Le ministère de la défense syrien a annoncé, le 24 janvier, que la trêve avec les forces kurdes serait étendue de 15 jours. Ce prolongement vise à faciliter l’opération des États-Unis pour transférer des détenus du groupe djihadiste État islamique (EI) de la Syrie vers l’Irak. Officiellement, cette extension commence à 23 heures (heure locale), trois heures après l'expiration initiale de la trêve décrétée précédemment.
Parallèlement, la télévision d'État a rapporté la libération de 126 détenus mineurs de la prison d'Al-Aqtan, récemment reprise par l'armée syrienne. Des vidéos montrent des foules chaleureuses accueillant les jeunes libérés, alors qu'un registre des détenus restants a été mis à disposition pour permettre à leurs familles de rechercher des nouvelles.
Les Forces démocratiques syriennes (FDS), dominées par les Kurdes, n'ont pas émis de commentaires sur cette situation. Sous la pression croissante de l'armée gouvernementale, les FDS ont récemment perdu des territoires importants dans la province de Hassaké, réalisant des retraits stratégiques.
Un transfert de combattants kurdes a eu lieu vendredi, déplaçant le personnel de surveillance de la prison vers la ville de Kobané, marquant ainsi un premier pas vers la mise en œuvre d’un accord datant du 18 janvier.
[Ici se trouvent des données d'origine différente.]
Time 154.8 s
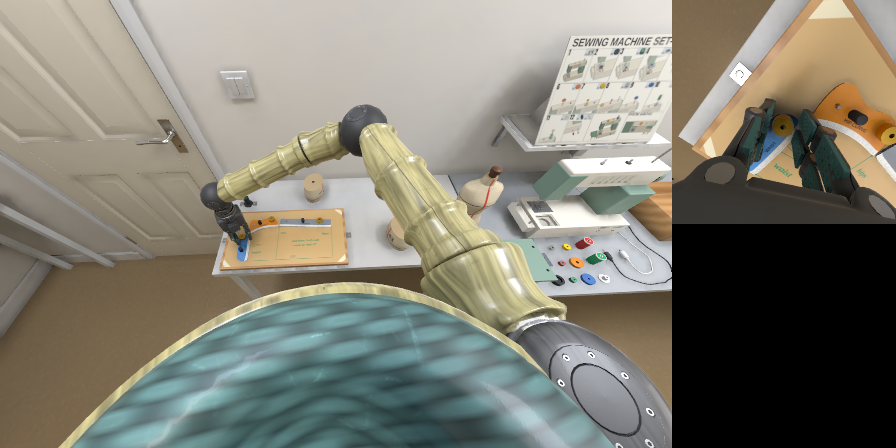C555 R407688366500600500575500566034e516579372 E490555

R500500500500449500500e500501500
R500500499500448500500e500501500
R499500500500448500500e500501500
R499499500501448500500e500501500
Cet accord stipule que le ministère de l’Intérieur syrien assumera désormais la gestion de cette prison tant contestée.
Le président Ahmad al-Chareh a déclaré la semaine dernière qu'un nouvel accord avec le chef des FDS, Mazloum Abdi, permettra une intégration de l'administration kurde au sein de l'État syrien, ainsi que la prise en charge et la garde des prisonniers de l'EI par ce dernier. Cette évolution soulève des questions sur la stabilité future de la région et les relations complexes entre les différentes factions combattantes.